Problem 7: Scotland would lose any benefits negotiated by rUK outside of the EU post Brexit.

Scotland would lose access to any independent trade deals the rUK may negotiate with China, India, Canada, Australia, as well as new controls over fishing and agriculture policy. Scotland would also have no access to WTO / IMF membership - the U.K. will regain its WTO seat after leaving the EU and won't have to give up its IMF seat (which the EU wanted to take).
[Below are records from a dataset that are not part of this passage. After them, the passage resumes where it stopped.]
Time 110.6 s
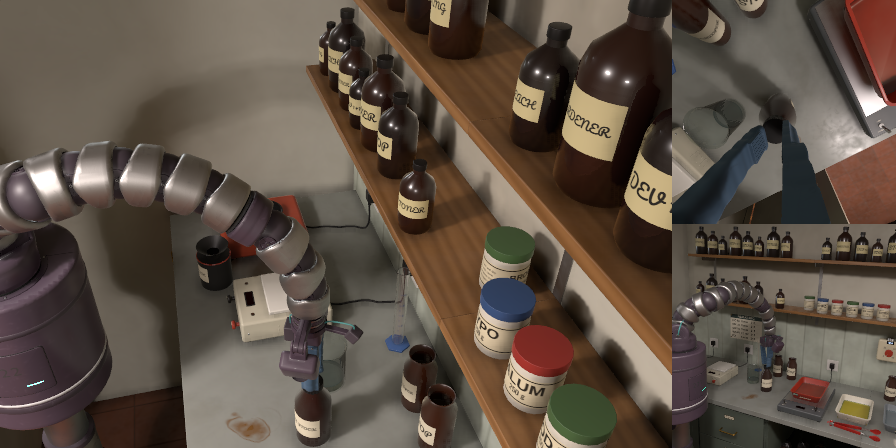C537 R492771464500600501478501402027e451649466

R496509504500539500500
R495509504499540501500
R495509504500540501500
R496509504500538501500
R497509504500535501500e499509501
🇬🇧 Union Alternative: Within the UK, Scotland inherits any benefits from any new trade/or other deals negotiated by the UK

Problem 8: Scotland would be the equivalent of Slovakia to the EU.

Says it all really 😥

🇬🇧 Union Alternative: I believe that Scotland is far more important and special to the UK than it would be to the EU. Scotland and its people invented the telephone, wrote 'Auld Lang Syne', created the theory of economics and Harry Potter, won loads of cycling Golds (and Wimbledon again), saved the entire nation in the Battle of Britain (Radar), and gave us 6 Prime Ministers (though 2 of those - Brown & Blair - you can have back). Why not keep the existing connections of culture and kinship, business and friendship, that we've built up for hundreds of years? If you're going to ditch those, do it for something better than the unelected Jean Claude Juncker and the € at least.